Serves: 4
Preparation time: 20 minutes
Cooking time: 2 hours
Ingredients:
2 kg joint of corned silverside
1 tablespoon dark brown sugar
1 tablespoon malt or balsamic vinegar
1 bay leaf
12 peppercorns
1 plump clove garlic, halved
1 onion, quartered
1 large carrot, quartered
1 stalk celery, sliced
12 baby onions, to serve
6 slim carrots, to serve
Method:
Rinse the corned beef in cold water and place in a large, heavy-based pan. Add the brown sugar, vinegar, bay leaf, peppercorns, garlic, onion, carrot and celery. Add cold water to just cover the beef. Cover the pan and bring gradually to the boil; remove the scum with a slotted spoon. Simmer, covered, for 1.5 hours. Add the extra onions and carrots and simmer, covered for a further 30 minutes, until the beef is tender when tested with a fine skewer.

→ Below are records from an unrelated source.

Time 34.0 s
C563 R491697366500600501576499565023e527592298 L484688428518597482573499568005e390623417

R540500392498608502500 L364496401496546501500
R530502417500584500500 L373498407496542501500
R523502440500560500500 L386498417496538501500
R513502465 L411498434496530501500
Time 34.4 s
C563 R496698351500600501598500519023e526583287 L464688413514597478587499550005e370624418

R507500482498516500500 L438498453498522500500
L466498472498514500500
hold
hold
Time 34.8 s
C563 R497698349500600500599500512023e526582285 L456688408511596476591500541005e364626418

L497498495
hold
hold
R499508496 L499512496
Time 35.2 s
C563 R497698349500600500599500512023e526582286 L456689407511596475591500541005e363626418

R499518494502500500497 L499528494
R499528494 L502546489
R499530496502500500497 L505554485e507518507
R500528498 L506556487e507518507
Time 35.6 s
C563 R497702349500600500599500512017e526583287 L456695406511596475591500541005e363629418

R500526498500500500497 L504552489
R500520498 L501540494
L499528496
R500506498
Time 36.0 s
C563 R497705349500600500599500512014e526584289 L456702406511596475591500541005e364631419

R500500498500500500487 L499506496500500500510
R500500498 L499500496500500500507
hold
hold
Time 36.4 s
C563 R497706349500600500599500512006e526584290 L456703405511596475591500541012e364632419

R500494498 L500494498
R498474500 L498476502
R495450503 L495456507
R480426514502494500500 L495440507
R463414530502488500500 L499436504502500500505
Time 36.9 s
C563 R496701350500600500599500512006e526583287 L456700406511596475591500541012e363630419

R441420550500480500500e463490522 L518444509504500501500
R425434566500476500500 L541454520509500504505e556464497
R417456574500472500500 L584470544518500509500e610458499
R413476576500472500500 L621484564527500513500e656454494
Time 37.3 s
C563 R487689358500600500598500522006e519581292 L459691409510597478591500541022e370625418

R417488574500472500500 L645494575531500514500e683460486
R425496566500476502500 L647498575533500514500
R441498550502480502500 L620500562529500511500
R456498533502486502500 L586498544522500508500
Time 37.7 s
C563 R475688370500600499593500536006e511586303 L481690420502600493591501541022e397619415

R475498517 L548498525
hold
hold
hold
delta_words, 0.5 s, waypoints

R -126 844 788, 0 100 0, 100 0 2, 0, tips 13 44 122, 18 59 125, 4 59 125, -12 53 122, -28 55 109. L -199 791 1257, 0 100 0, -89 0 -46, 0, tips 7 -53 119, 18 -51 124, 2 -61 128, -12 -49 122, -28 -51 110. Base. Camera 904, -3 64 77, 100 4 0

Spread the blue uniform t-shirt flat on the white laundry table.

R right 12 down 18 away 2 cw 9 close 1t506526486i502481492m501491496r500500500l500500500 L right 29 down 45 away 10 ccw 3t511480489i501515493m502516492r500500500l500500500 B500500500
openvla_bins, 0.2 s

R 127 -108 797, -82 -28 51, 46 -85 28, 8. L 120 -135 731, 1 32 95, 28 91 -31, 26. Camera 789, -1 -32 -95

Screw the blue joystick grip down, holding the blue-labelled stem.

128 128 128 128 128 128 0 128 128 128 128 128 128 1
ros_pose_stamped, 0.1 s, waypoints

Remove the quartered onion, carrot and celery and discard. Place the beef on a warm serving plate. Arrange the whole onions, carrot and celery around the beef. Cut the corned beef into slices. Serve hot accompanied with parsley or mustard sauce, a green vegetable and boiled new potatoes.
Alternatively, to serve the corned beef cold, omit the extra onions and carrots for serving and leave the cooked corned beef to cool in the cooking liquid. When cold, wrap the corned beef in foil and store in the refrigerator until required.